Amazon S3 buckets in [all regions except US Standard] provide read-after-write consistency for PUTS of new objects and eventual consistency for overwrite PUTS and DELETES. Amazon S3 buckets in the US Standard region provide eventual consistency.
http://aws.amazon.com/s3/faqs/
This is why I assumed you were using US Standard. The behavior you described is consistent with that design constraint.
You should be able to verify that this doesn't happen with a test bucket in another region... but, because data transfer from EC2 to S3 within the same region is free and very low latency, using a bucket in a different region may not be practical.
There is another option that is worth trying, has to do with the inner-workings of US-Standard.
US Standard is in fact geographically-distributed between Virginia and Oregon, and requests to "s3.amazonaws.com" are selectively routed via DNS to one location or another. This routing is largely a black box, but Amazon has exposed a workaround.
You can force your requests to be routed only to Northern Virginia by changing your endpoint from "s3.amazonaws.com" to "s3-external-1.amazonaws.com" ...
http://docs.aws.amazon.com/general/latest/gr/rande.html#s3_region
... this is speculation on my part, but your issue may be exacerbated by geographic routing of your requests, and forcing them to "s3-external-1" (which, to be clear, is still US-Standard), might improve or eliminate your issue.
Update: The advice above has officially risen above speculation, but I'll leave it for historical reference. About a year I wrote the above, Amazon indeed announced that US-Standard does offer read-after-write consistency on new object creation, but only when the s3-external-1 endpoint is used. They explain it as though it's a new behavior, and that may be the case... but it also may simply be a change in the behavior the platform officially supports. Either way:
Starting [2015-06-19], the US Standard Region now supports read-after-write consistency for new objects added to Amazon S3 using the Northern Virginia endpoint (s3-external-1.amazonaws.com). With this change, all Amazon S3 Regions now support read-after-write consistency. Read-after-write consistency allows you to retrieve objects immediately after creation in Amazon S3. Prior to this change, Amazon S3 buckets in the US Standard Region provided eventual consistency for newly created objects, which meant that some small set of objects might not have been available to read immediately after new object upload.

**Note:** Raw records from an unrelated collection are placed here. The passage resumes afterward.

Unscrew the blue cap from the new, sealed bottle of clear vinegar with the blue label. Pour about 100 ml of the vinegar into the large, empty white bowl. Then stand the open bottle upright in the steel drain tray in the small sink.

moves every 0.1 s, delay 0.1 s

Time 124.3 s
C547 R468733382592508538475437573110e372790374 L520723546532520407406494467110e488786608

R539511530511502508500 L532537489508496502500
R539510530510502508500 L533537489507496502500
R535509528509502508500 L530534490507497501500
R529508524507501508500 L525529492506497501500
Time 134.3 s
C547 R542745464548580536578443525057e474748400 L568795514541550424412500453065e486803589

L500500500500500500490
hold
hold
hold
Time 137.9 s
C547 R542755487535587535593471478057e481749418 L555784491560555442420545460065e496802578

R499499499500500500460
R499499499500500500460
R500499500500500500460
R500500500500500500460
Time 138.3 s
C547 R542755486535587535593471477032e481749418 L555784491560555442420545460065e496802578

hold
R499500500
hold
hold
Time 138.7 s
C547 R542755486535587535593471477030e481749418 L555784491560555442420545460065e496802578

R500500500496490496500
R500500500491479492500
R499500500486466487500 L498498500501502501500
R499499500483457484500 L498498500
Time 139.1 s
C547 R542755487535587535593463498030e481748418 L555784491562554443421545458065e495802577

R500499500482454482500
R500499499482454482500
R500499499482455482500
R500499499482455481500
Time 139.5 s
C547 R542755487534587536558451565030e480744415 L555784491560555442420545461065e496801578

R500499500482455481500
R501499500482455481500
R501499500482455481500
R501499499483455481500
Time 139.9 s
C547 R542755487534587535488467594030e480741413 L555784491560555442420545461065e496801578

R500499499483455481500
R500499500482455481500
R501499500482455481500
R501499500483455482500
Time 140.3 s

These occasional delays could complicate data processing workflows where applications need to read objects immediately after creating the objects. Please note that in US Standard Region, this consistency change applies to the Northern Virginia endpoint (s3-external-1.amazonaws.com). Customers using the global endpoint (s3.amazonaws.com) should switch to using the Northern Virginia endpoint (s3-external-1.amazonaws.com) in order to leverage the benefits of this read-after-write consistency in the US Standard Region. [emphasis added]
https://forums.aws.amazon.com/ann.jspa?annID=3112
If you are uploading a large number of files (hundreds per second), you might also be overwhelming S3's sharding mechanism. For very high numbers of uploads per second, it's important that your keys ("filenames") not be lexically sequential.
Depending on how Amazon handles DNS, you may also want to try another alternate variant of addressing your bucket if your code can handle it.
Buckets in US-Standard can be addressed either with http://mybucket.s3.amazonaws.com/key ... or http://s3.amazonaws.com/mybucket/key ... and the internal implementation of these two could, at least in theory, be different in a way that changes the behavior in a way that would be relevant to your issue.
As you noted, currently there is no guarantee or workaround eventual consistency directly from S3. In this talk from Netflix, the speaker mentions having seen a 7h (extremely rare IMHO) consistency delay. They even created a consistency layer on top of S3, s3mper ,that is open source and might help in your context.
Other than that, as #Michael - sqlbot suggested, us-standard dos not offer read-after-write consistency, and the observed consistency delays may be different there.